Mercer Wealth, which globally has $160 billion in AUM, plans to boost its AUM in the region to $2-$3bn in the next 2-3 years from the present $1bn, said Yasir AbuShaban, a Dubai-based principal with Mercer Wealth.

Within the next two to three years, we are looking at reaching $2 to $3 billion as a conservative estimate and we do see an opportunity to do so,” said Mr AbuShaban.

Mercer does not directly make investments, but allocates clients’ money they have discretion to, to professional asset managers. They also provide advice to clients.

“We have buying power. We can negotiate on their (client’s) behalf with asset managers to provide them lower fees than they otherwise would have to get on their own,” he added.

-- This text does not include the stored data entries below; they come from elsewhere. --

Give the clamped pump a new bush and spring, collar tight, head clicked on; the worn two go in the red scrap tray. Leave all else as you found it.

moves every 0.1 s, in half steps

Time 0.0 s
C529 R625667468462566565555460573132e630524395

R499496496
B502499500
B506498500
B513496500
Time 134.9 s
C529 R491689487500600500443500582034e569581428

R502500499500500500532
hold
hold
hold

Mercer Wealth’s clients include sovereign wealth funds, family offices, and insurance companies among others.

From its office in Dubai, Mercer also looks after Africa, India and Turkey, where they also see opportunity for growth.

Wealth creation in Middle East and Africa (MEA) grew 8.5 per cent to $8.1 trillion last year from $7.5tn in 2015, higher than last year’s global average of 6 per cent and the second-highest growth in a region after Asia-Pacific which grew 9.9 per cent, according to consultancy Boston Consulting Group (BCG). In the region, where wealth grew just 1.9 per cent in 2015 compared with 2014, a pickup in oil prices has helped in wealth generation.

BCG is forecasting MEA wealth will rise to $12tn by 2021, growing at an annual average of 8 per cent.

Drivers of wealth generation in the region will be split evenly between new wealth creation and growth of performance of existing assets, according to BCG.

Another general trend in the region is clients’ looking for a comprehensive approach to investing, according to Mr AbuShaban.

“Institutional investors or some of the families are seeing a slowdown in the available capital they have to invest and in that sense they are looking at optimizing the way they manage their portfolios and making sure they are not investing haphazardly and different parts of their investment are working together,” said Mr AbuShaban.

Some clients also have a higher appetite for risk, given the low interest-rate environment that does not provide enough yield for some institutional investors. These clients are keen to invest in illiquid assets, such as private equity and infrastructure.

“What we have seen is a desire for higher returns in what has been a low-return environment specifically in various fixed income or bonds,” he said.

“In this environment, we have seen a de facto increase in the risk that clients are taking in things like illiquid investments, private equity investments, infrastructure and private debt, those kind of investments were higher illiquidity results in incrementally higher returns.”

The Abu Dhabi Investment Authority, one of the largest sovereign wealth funds, said in its 2016 report that has gradually increased its exposure in direct private equity and private credit transactions, mainly in Asian markets and especially in China and India. The authority’s private equity department focused on structured equities owing to “their defensive characteristics.”